Drawing on a rich history of commentators, Fesko quotes Anthony Hoekema, G.K. Beale, and John Calvin as they seek to explain the context and the concept of the Imago Dei.  Their reflections are worth pondering in order to better understand this tremendous biblical truth–namely, what it means to be made in the image of God, and that Jesus Christ himself is the Image of God!  Quoting from Hoekema’s The Image of God first, Fesko remarks: 

The image of God in man must: “be seen as involving the structure of man (his gifts, capacities, and endowments) and the functioning of man (his actions, his relationships to God and to others, and the way he uses his gifts).  To stress either of the of these at the expense of the other is to be one-sided…To see man as the image of God is to see both the task and the gifts.  But the task is primary; the gifts are secondary.  The gifts are the means for fulfilling the task” (A. Hoekema, quoted by Fesko in Last Things First, 47).

To Hoekema’s balanced representation of structure and function, Fesko incorporate’s Beale’s cultural-historical observations:

G.K. Beale explains the connection between monarchs as images of deities and explains, “ancient kings would set up images of themselves in distant lands over which they ruled in order to represent their sovereign presence.  For example, after conquering a new territory, the Assyrian king Shalmanesar ‘fashioned a mighty image of my majesty’ that he ‘set up’ on a clack obelisk, and then he virtually equates his ‘image’ with that of ‘the glory of Assur’ his god.  Likewise, Adam was created as the image of the divine king to indicate that earth was ruled over by Yahweh” (G.K. Beale, quoted by Fesko, 49).

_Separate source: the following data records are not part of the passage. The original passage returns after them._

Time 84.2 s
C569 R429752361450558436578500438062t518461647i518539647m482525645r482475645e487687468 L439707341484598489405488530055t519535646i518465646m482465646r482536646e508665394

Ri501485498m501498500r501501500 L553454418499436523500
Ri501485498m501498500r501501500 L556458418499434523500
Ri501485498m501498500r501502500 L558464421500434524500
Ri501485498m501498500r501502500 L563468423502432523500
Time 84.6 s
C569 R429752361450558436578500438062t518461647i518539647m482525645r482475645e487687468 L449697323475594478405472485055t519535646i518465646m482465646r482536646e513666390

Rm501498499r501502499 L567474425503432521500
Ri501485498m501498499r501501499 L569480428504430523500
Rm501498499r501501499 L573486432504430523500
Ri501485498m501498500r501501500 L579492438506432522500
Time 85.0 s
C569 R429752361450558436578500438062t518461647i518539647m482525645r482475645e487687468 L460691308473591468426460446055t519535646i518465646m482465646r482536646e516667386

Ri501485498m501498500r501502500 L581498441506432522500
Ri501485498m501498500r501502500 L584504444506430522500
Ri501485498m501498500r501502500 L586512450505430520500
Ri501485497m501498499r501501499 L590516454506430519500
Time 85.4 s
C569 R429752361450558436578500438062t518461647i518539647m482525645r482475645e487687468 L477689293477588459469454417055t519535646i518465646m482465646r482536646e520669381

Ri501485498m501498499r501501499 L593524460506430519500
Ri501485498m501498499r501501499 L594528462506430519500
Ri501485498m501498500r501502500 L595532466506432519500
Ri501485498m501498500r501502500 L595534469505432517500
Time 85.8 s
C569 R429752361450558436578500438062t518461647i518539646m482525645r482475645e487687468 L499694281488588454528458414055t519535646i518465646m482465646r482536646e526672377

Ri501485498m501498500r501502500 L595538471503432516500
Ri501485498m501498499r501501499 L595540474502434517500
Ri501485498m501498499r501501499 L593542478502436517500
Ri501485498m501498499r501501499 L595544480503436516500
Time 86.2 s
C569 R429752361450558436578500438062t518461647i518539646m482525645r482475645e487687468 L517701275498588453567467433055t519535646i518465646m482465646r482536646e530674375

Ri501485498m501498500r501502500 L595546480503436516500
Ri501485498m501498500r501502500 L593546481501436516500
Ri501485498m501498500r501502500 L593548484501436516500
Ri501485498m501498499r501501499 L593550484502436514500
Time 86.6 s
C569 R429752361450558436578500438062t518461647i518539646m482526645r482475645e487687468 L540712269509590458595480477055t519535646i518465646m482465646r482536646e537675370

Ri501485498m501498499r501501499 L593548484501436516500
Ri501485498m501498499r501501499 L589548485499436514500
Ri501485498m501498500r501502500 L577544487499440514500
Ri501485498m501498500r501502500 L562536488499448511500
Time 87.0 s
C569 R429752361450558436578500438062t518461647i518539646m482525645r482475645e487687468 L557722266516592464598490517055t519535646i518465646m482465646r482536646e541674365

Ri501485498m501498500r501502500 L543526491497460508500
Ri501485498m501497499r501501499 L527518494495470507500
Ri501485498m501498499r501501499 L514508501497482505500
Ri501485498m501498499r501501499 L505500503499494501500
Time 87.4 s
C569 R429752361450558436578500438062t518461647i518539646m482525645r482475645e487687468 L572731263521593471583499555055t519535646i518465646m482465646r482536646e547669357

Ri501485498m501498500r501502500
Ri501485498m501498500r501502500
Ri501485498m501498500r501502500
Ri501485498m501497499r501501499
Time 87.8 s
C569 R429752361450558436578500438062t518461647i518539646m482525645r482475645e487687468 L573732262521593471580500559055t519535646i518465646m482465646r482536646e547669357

Finally, Fesko quotes the great reformer, John Calvin, whose comments highlight the dignity bestowed upon humanity’s nature. 

The chief seat of the Divine image was in his mind and heart, where it was eminent…In the mind perfect intelligence flourished and reigned, uprightness attended as its companion, and all the senses were prepared and molded for due obedience to reason; and in the body there was a suitable corresondence with this internal order’ (John Calvin, quoted by Fesko, 50).

In short order, John Fesko, summarizes some of the most important aspects of the doctrine of humanity.  He supports a holistic definition that incorporates Calvin’s substantive understanding, that mankind has essential properties that reflect the Godhead; Hoekema’s dual understanding that mankind is made to rule (function) and that God has given mankind gifts and abilities to carry out that task (structure); and Beale’s cultural-historical understanding of humanity’s place as delegated vice-regents to rule over creation, to expand the glory of God by ruling over creation and proliferating the image of God.

Of course, there is much more to say because this original program was aborted as soon as Adam’s feet touched earth.  Humanity proceded to reflect the image of God, but in a marred and perverted way.  Nevertheless, eternal God’s intention for the true Imago Dei was never thwarted!  As highlighted by Last Things First, Scripture teaches that Jesus Christ was always the intended telos of mankind.  We are made in his image, but He is the image of God (cf. Col. 1:15; 2 Cor. 3:18; 4:4; Heb. 1:3).  Fesko distills the preceding quotations well, so we will finish with his summary:

Set against the ancient Near Eastern religions in which the ‘forces of nature are divinities that may hold the human race in thralldom, our text declares man to be a free agent who has the God-given power to control nature’ (Nahum Sarna, Genesis, 13).  Moreover, no man or any other creature is a deity.  Rather, God’s image, his incommunicable attributes, were given to man so he could rule as God’s vice-regent over the creation (50).

Made in the image of Christ, may we rejoice in the True ImageoDei, Jesus, and press on to Christ-like conformity as we embrace our roles as vice-regents, looking for the day when our bodies are redeemed and we will ever reign with Christ (cf. Rom. 8:23; 2 Tim. 2:12).